Another read-in-full piece is this post by Dwolla CEO Ben Milne, giving his views on when and where a blockchain-ish ledger would be the best fit for financial services. His views are especially insightful, since he and his company began hands-on work in the fintech and ledger field well before everyone caught the blockchain bug:

I personally feel that a blockchain as a ledger is the irrefutably best form of storage when:
  • A view-all permission is best.
  • Speed of the ledger is not a major concern.
  • Confirmation of the ledger information is used as the source of truth only after some time has passed.
Blockchains are fascinating but have inherent limitations like any technology. [snip]
When applying new ledger technologies to banking there are banking specific concerns to deal with and these are just some of them. Solving for short/long term memory, compliance, and providing the necessary interface to regulated entities are all problems third parties have solved in many cases with different ledgers. The intricacies of understanding how all this stuff works is kind of confusing but banks are just trying to solve a problem, not create a whole bunch of new ones for themselves.

3. Ethereum Project is Vibrant and/or Broke

Ethereum Godfather Vitalik Buterin gave a lengthy and informative update on the Ethereum platform earlier this week.
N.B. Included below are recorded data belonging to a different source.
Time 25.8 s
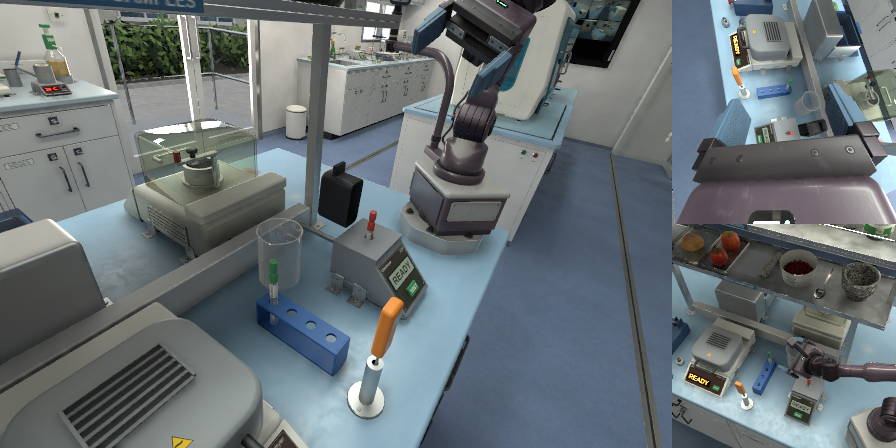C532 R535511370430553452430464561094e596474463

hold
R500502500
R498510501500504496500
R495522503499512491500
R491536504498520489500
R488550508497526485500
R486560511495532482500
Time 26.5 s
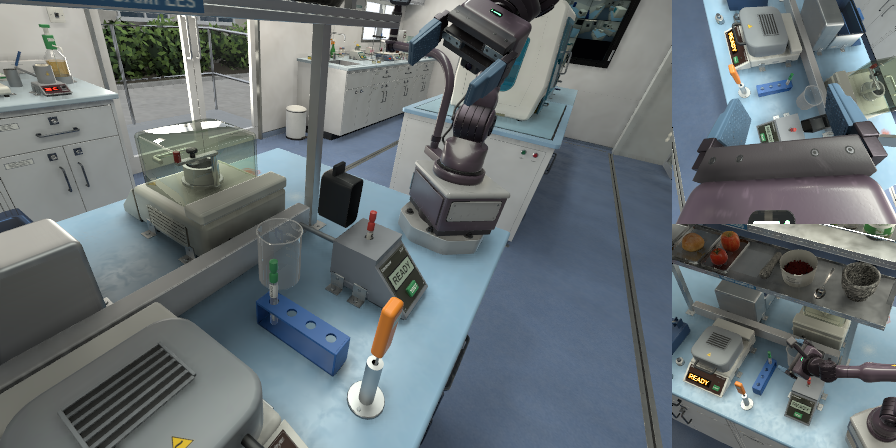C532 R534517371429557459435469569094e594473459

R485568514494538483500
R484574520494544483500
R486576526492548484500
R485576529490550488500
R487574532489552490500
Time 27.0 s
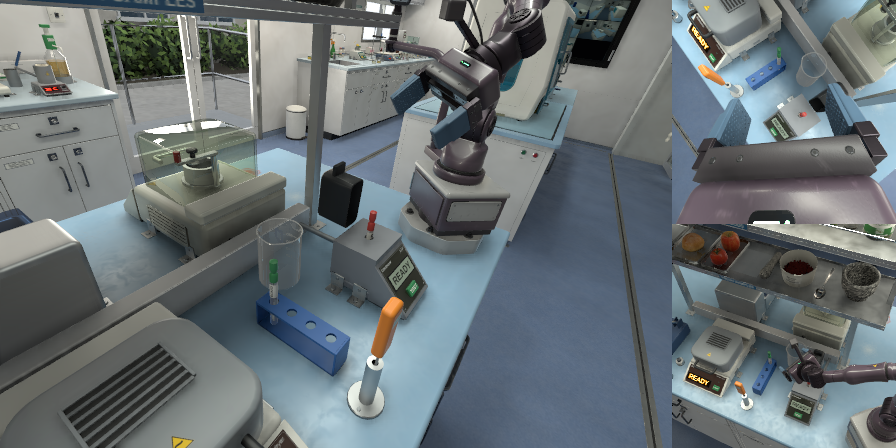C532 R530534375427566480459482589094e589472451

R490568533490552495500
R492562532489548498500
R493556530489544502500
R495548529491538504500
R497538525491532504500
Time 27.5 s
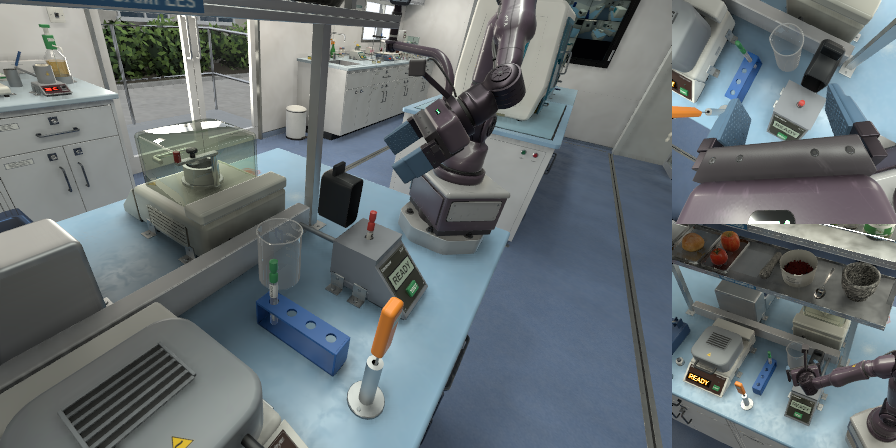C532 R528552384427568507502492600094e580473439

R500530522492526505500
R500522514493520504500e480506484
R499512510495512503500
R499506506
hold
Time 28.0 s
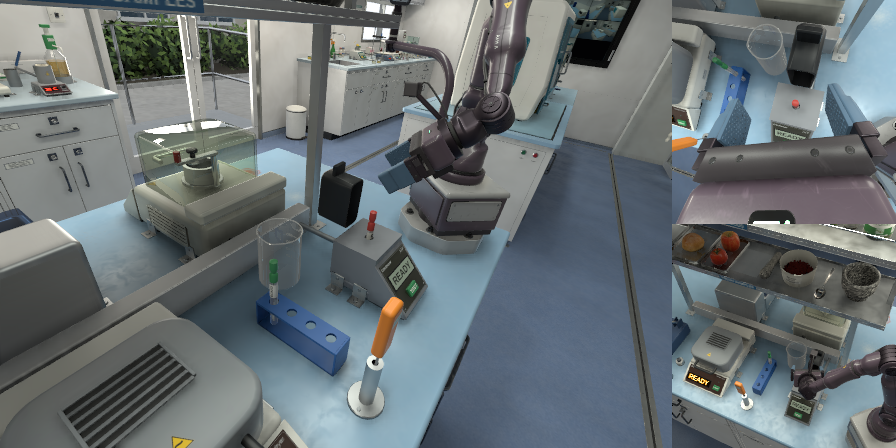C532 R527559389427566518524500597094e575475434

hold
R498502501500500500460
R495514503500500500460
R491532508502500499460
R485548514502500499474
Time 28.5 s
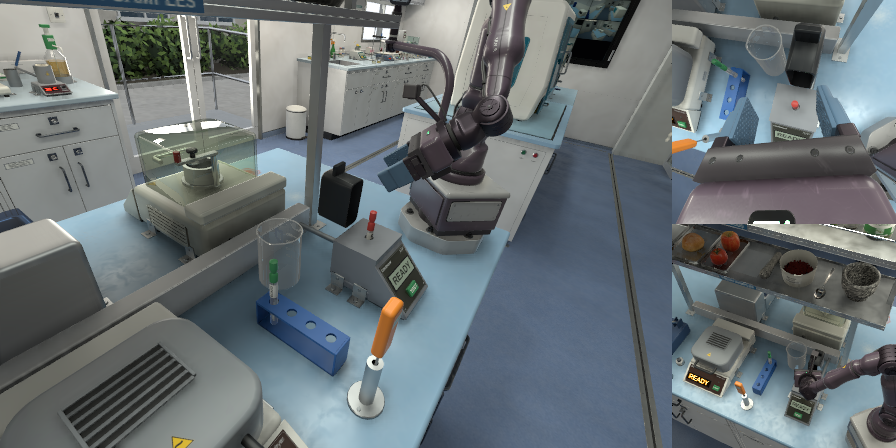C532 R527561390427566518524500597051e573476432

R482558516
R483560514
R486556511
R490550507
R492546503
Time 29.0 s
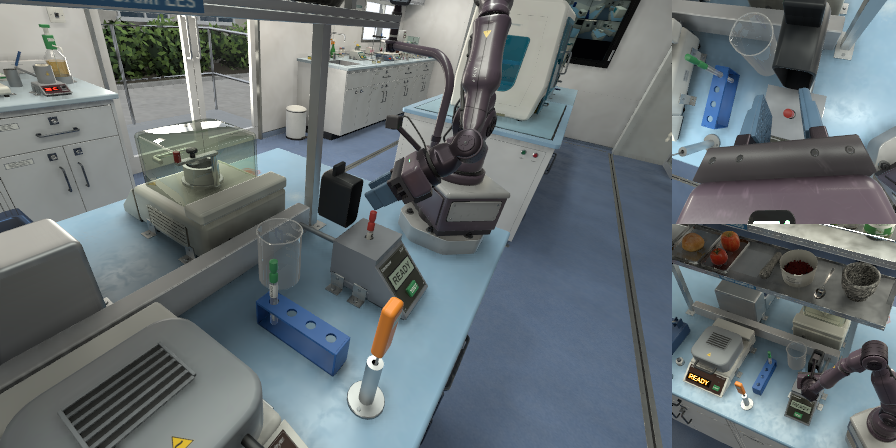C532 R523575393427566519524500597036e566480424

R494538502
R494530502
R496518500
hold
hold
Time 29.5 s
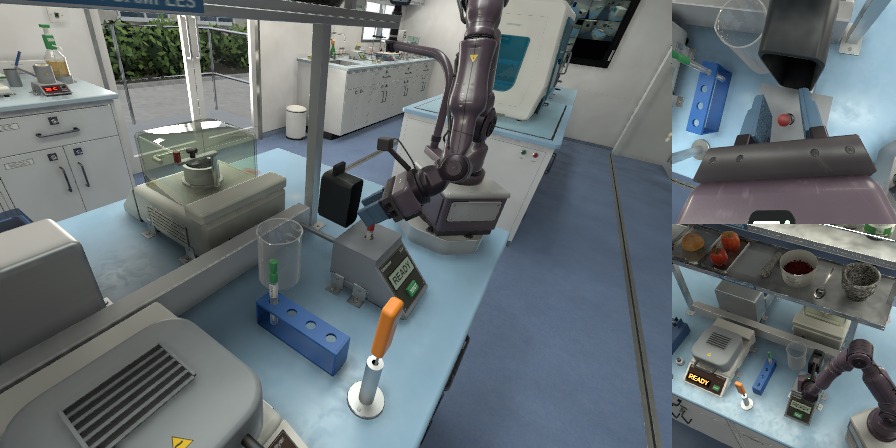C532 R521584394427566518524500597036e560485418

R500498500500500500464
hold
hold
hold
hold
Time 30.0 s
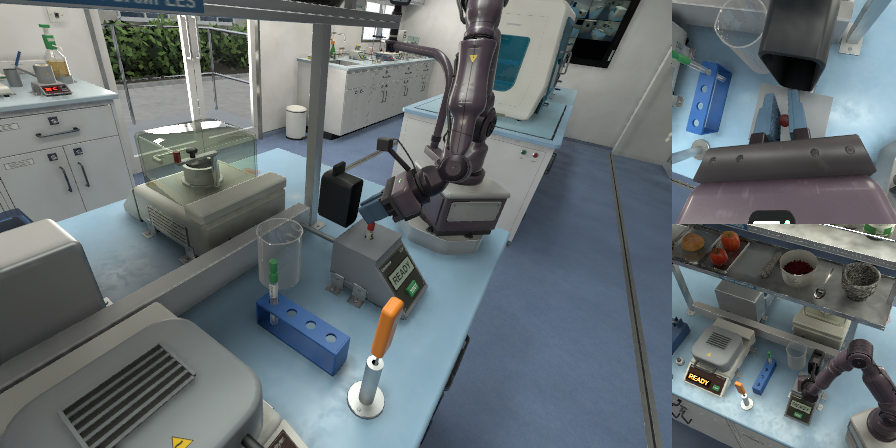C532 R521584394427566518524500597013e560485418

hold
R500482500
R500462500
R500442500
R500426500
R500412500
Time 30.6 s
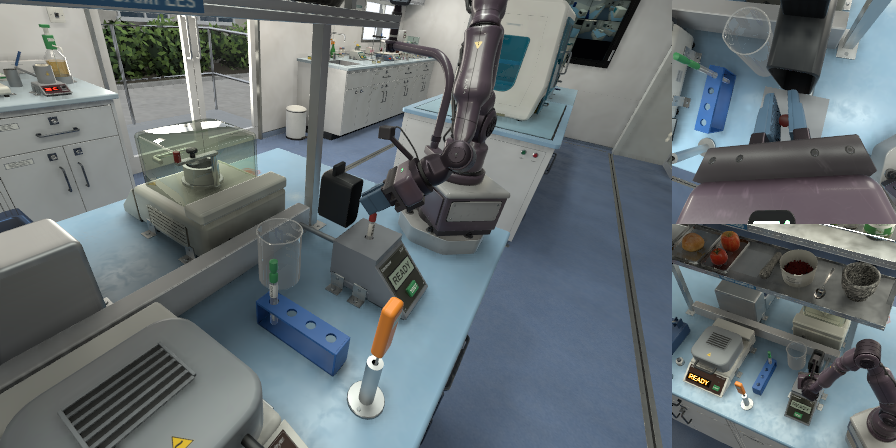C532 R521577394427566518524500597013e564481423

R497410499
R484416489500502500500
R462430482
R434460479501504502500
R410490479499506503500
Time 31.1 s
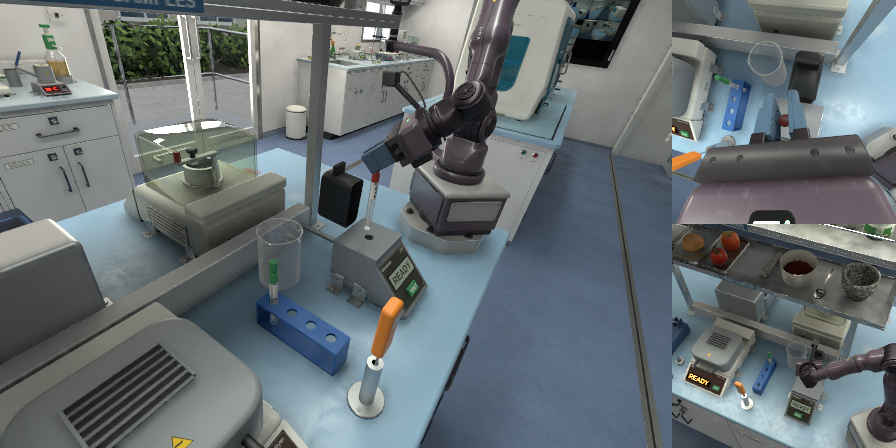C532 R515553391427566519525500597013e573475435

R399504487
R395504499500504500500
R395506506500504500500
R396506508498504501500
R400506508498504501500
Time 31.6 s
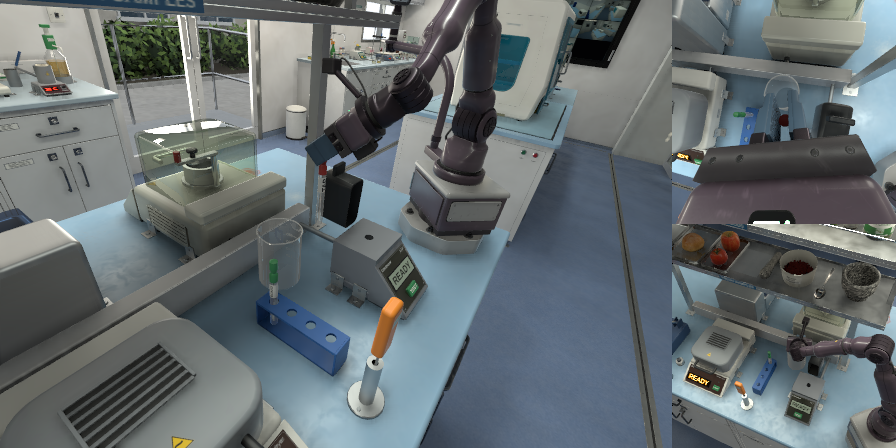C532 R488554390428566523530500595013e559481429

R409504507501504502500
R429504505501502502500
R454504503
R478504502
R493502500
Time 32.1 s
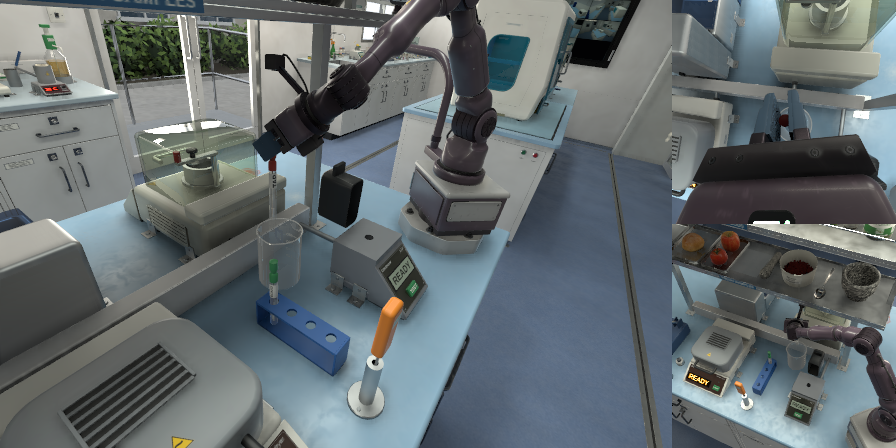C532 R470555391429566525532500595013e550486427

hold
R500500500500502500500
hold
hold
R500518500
The post employs the tried and true "sandwich" technique, leading and ending with many of the recent successes for the Ethereum platform and community. Yet the "meat" of the post describes the less-than-positive state of finances for the Ethereum Foundation:

First of all, it is indeed true that the foundation’s finances are limited, and a large part of this was the result of our failure to sell nearly as much of our BTC holdings as we were planning to before the price dropped to $220; as a result, we suffered roughly $9m in lost potential capital [ed. note: the "lost potential" equals half the funds raised in the quasi-IPO], and a hiring schedule that was meant to last over three years ended up lasting a little under two (although bolstered by a “second wind” from our ETH holdings).
The foundation and its subsidiaries alone simply do not have the manpower to push the entirety of this vision through to its ultimate completion...although the foundation and its subsidiaries can, and will, continue to be the primary driver of technology at the core, a highly community-driven model is necessary and essential, both to help the Ethereum ecosystem maximally grow and flourish and to establish Ethereum as a decentralized project which is ultimately owned by all of humanity, and not any one group.

4. Fintech Ledger Startups in the News

This week's article Meet the new kids on the blockchain does a very good albeit brief job reviewing four startups focused on bringing ledger solutions to financial institutions: Symbiont, Clearmatics, SETL and Eris. Worth a read, if only to get a peak at the Eris team posing in a London back alley:

Which Eris team member is Brick Tamland?

Which Eris team member is Brick Tamland?

Speaking of Anchorman-style alley fights, Symbiont CEO Mark Smith took the gloves off regarding his competition in the article Smart securities issuer Symbiont fires shots in the private blockchain arms race:

"But from a business standpoint we are way ahead of [Digital Asset Holdings]. They are probably a year behind us on all fronts." Referring to Digital Asset Holdings' recent issuance for Pivit, Smith said: "We had done something substantially more difficult over a month prior. So we were the first to do it and we are the only firm to do it with a smart contract. So again, they are behind us and then what they did wasn't even really that impressive." Smith said DAH is very skillful in the media and has a big budget and can scale quickly from a company standpoint. "But there is no substitute for experience in the market and that's really what we have," he added.

In the words of Ron Burgundy: "Boy, that escalated quickly."